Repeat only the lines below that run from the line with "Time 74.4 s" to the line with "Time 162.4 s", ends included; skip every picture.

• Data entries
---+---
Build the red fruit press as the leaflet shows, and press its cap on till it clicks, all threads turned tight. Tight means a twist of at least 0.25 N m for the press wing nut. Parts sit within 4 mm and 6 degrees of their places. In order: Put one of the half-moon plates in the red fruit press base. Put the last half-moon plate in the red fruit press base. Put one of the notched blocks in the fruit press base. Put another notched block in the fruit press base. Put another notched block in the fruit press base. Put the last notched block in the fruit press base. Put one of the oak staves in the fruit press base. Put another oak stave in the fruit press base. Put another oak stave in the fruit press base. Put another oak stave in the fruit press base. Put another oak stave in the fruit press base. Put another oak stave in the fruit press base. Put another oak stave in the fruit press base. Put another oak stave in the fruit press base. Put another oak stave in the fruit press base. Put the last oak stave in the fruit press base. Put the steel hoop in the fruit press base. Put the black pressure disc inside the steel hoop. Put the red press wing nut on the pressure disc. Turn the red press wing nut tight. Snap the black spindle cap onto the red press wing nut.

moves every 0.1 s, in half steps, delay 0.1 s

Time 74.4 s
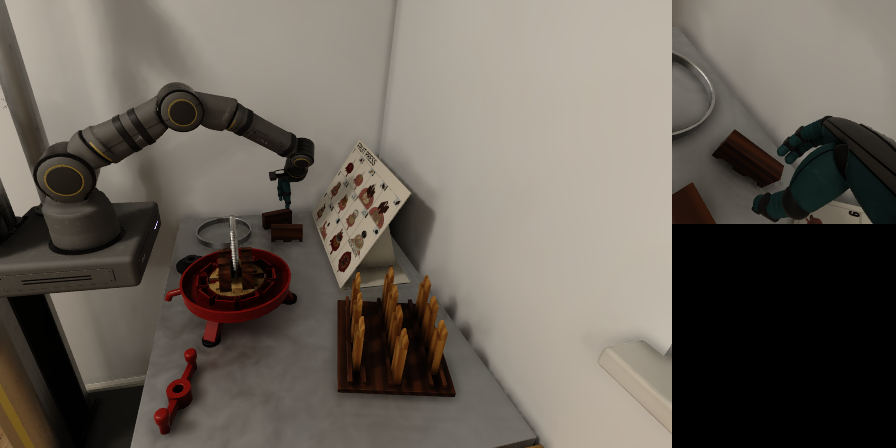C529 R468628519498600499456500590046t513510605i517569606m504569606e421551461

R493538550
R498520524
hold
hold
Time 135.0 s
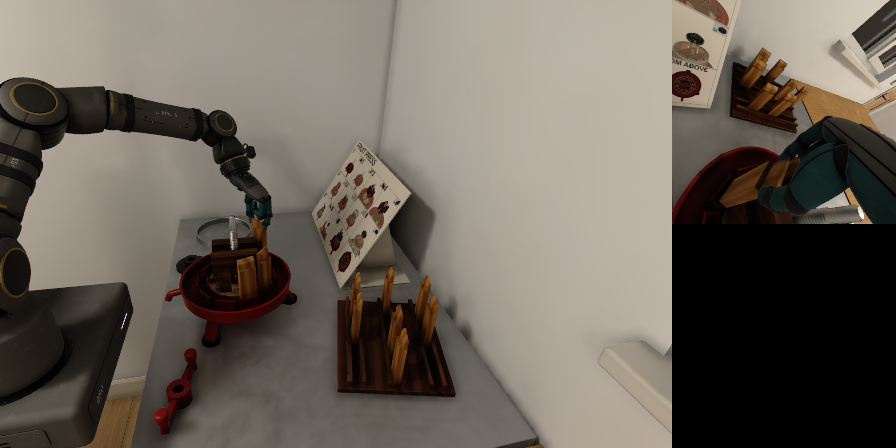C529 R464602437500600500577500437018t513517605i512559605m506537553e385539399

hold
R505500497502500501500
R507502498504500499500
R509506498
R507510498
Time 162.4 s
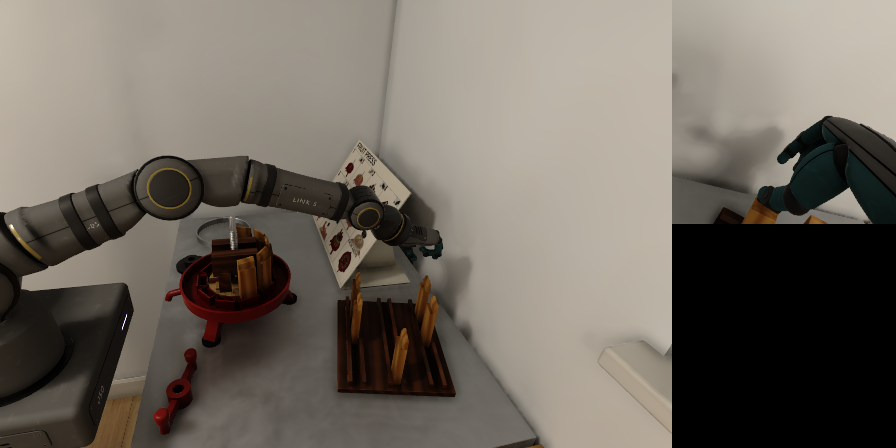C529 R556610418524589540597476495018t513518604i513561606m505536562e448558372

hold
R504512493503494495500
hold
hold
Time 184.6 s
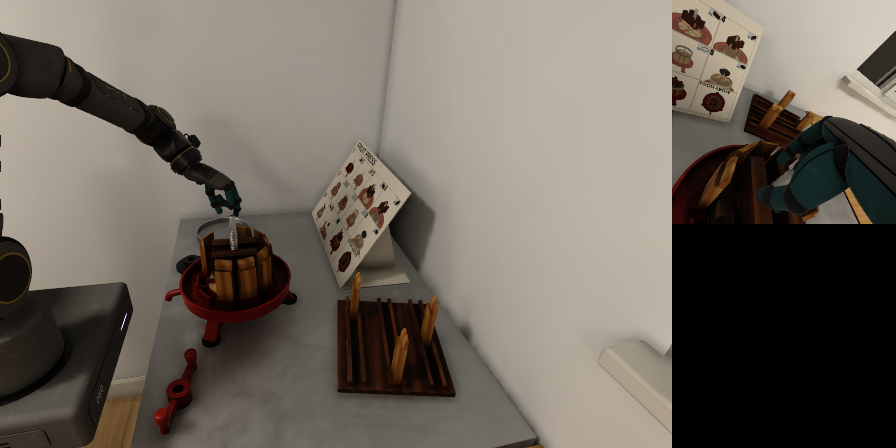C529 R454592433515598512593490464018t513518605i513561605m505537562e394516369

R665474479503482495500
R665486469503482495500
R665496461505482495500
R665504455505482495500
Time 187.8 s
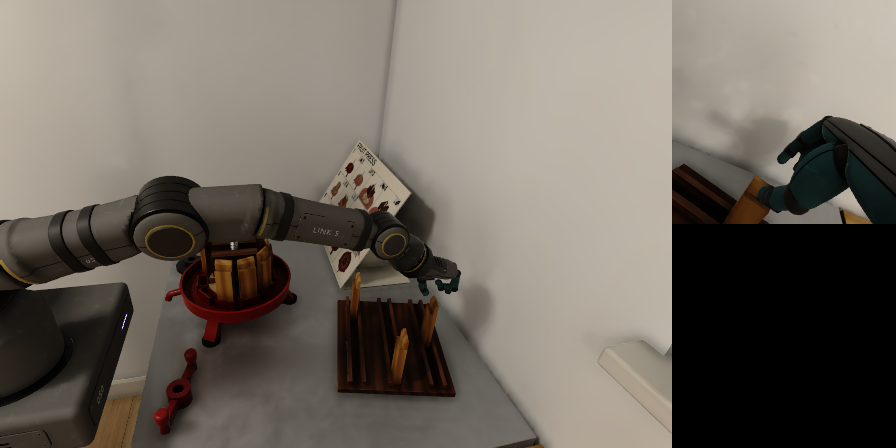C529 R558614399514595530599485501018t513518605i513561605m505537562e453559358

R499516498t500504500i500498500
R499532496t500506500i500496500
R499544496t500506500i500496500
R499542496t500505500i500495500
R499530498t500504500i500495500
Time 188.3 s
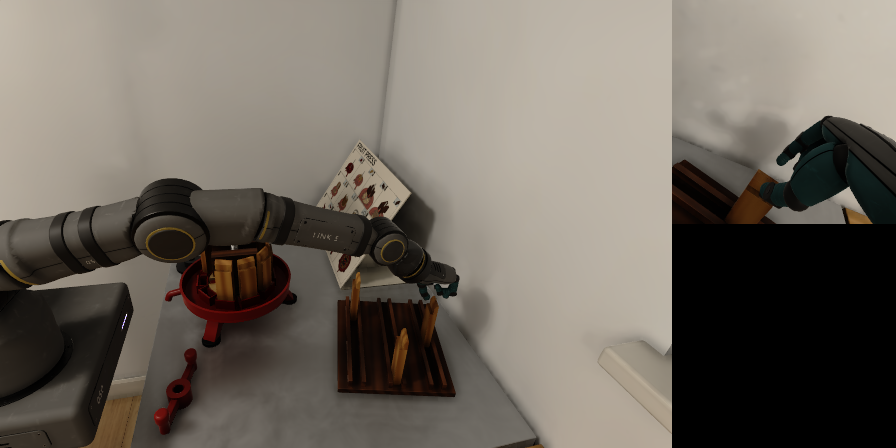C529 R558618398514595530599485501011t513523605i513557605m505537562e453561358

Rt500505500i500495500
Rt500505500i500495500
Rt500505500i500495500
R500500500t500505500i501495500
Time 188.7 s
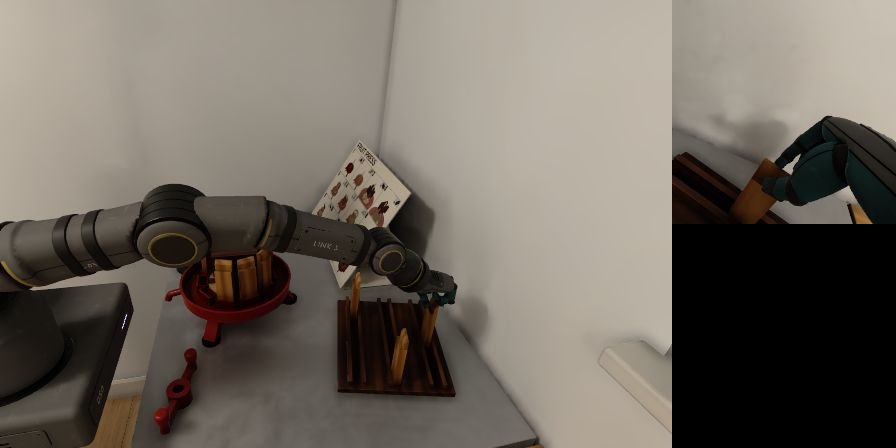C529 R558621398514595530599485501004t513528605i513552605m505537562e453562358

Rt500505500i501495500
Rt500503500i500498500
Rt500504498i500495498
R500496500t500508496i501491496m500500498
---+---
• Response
Time 74.4 s
C529 R468628519498600499456500590046t513510605i517569606m504569606e421551461

R493538550
R498520524
hold
hold
Time 135.0 s
C529 R464602437500600500577500437018t513517605i512559605m506537553e385539399

hold
R505500497502500501500
R507502498504500499500
R509506498
R507510498
Time 162.4 s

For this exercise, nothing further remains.